Berbeda-beda jawaban yang diberikan, makin pusinglah saya ketika itu.
Tapi kemudian saya ingat pada prinsip hidup yang saya
pegang, bahwa sejatinya manusia yang baik dan amanah adalah manusia yang dapat
memegang komitmennya walaupun itu berat. Tidak tergiur dengan hal yang menarik
di depan matanya.
Dengan membaca bismillah, kemudian saya memutuskan
untuk tidak menerima tawaran tersebut karena saya merasa sudah berkomitmen
untuk membantu jalannya acara yang saya dan teman-teman rancang. Saya yang
mengetahui bahwa acara yang kami rancang sedang berada dalam kekhawatiran, maka
tidak mungkin saya tidak membantunya.
Guru saya mengatakan hal yang membuat saya bisa
mengambil keputusan yang cukup berat untuk saya, “akh, bisa jadi apa yang antum dapetin ini sesungguhnya adalah ujian
untuk antum. Jangan dikira ujian itu yang ga enak, tapi hal yang enak juga bisa
jadi ujian, bahkan mengambil pilihan seperti ini juga bisa dibilang ujian”.
Istri saya pada awalnya merasa sedikit sedih atas pilihan
yang saya ambil ini, tapi kemudian dengan diskusi, menjelaskan semuanya
dengannya, akhirnya istri saya pun dapat menerimanya dengan ikhlas.

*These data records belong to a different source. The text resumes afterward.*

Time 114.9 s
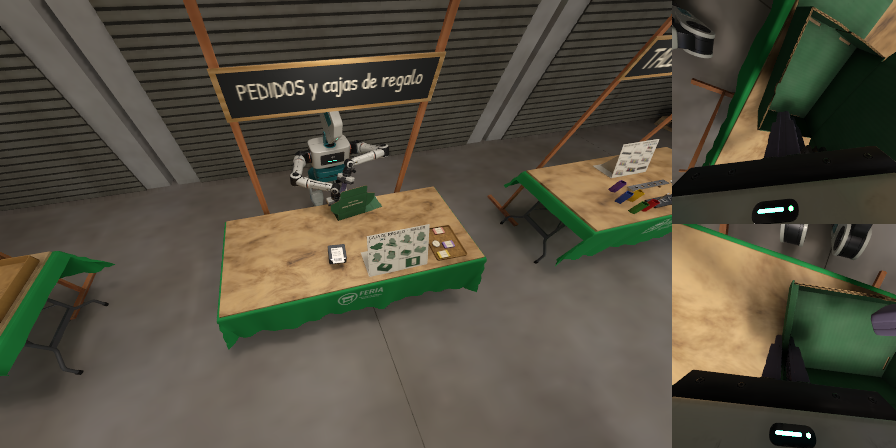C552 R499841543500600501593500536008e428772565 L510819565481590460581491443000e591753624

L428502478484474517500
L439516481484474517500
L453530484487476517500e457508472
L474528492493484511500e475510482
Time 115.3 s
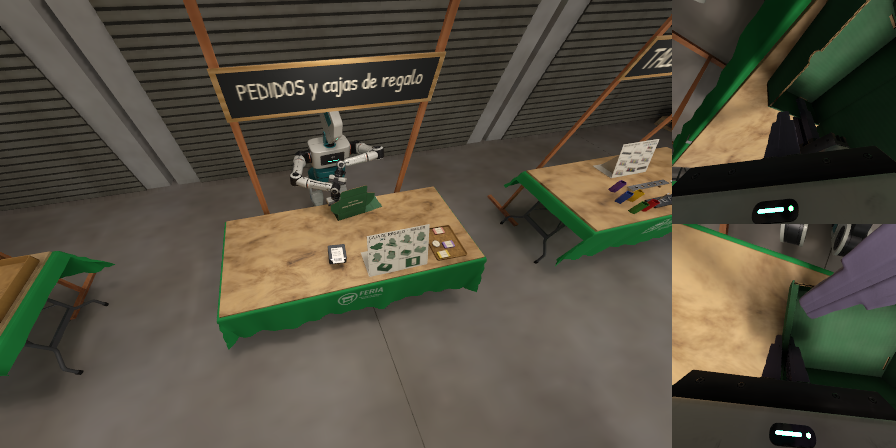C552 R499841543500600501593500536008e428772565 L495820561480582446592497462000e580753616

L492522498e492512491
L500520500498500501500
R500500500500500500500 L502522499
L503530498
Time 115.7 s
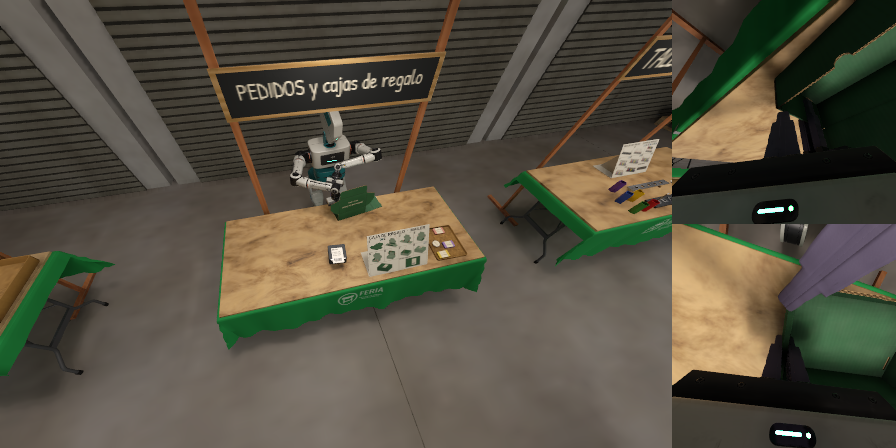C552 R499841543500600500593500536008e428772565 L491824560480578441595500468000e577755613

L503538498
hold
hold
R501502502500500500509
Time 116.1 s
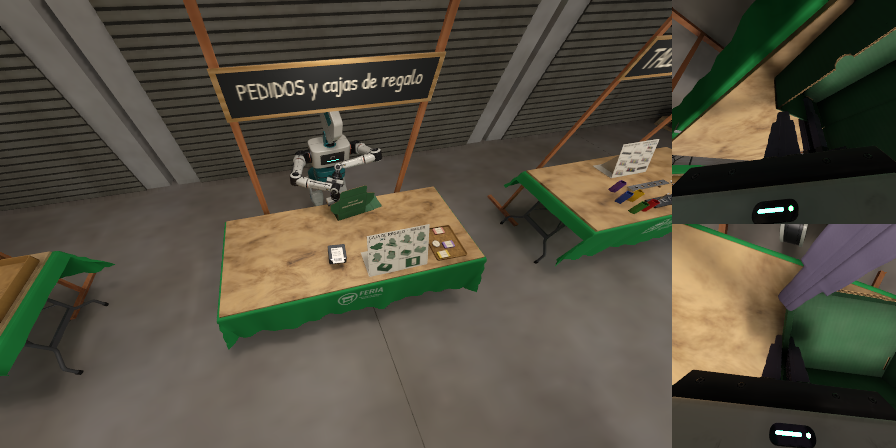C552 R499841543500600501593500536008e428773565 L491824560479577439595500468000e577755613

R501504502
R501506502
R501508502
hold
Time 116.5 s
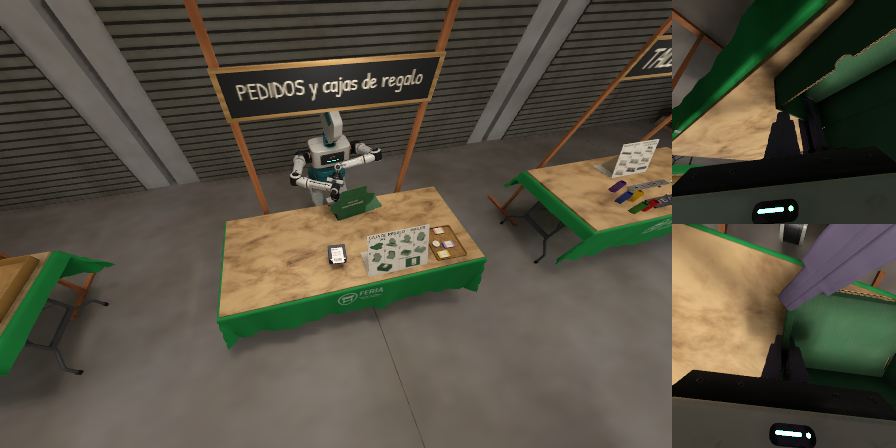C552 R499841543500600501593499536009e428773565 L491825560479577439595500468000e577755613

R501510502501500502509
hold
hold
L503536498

Malah
memberi saya semangat untuk ikhlas dan bersabar kemudian semangat untuk
melanjutkan rancangan kegiatan yang sudah disusun sebelum datangnya tawaran
itu.
Mungkin ada yang berpikir bahwa pilihan yang saya
ambil merupakan pilihan yang bodoh, pilihan yang salah. Mana mungkin kesempatan
bisa datang dua kali. Belum tentu mereka akan menelepon saya kembali untuk menawarkan
lagi ajakan tersebut di lain waktu.
Huft . . .
Berat memang. Tapi saya selalu percaya bahwa
kesempatan itu bisa datang di lain waktu dengan model yang sama, atau bahkan
model berbeda, bahkan lebih menarik lagi. Saya berusaha untuk positive thinking saja. Berat? Sudah
pasti. Apalagi perjuangan yang saya mulai untuk mencoba merintis apa yang saya
cintai ini cukup sulit. Allah tidak tidur. Allah akan memberi yang terbaik pada
makhluknya. Bisa jadi apa yang saya ambil ini merupakan sesuatu yang terbaik
menurut Allah, walaupun tidak menurut oranglain.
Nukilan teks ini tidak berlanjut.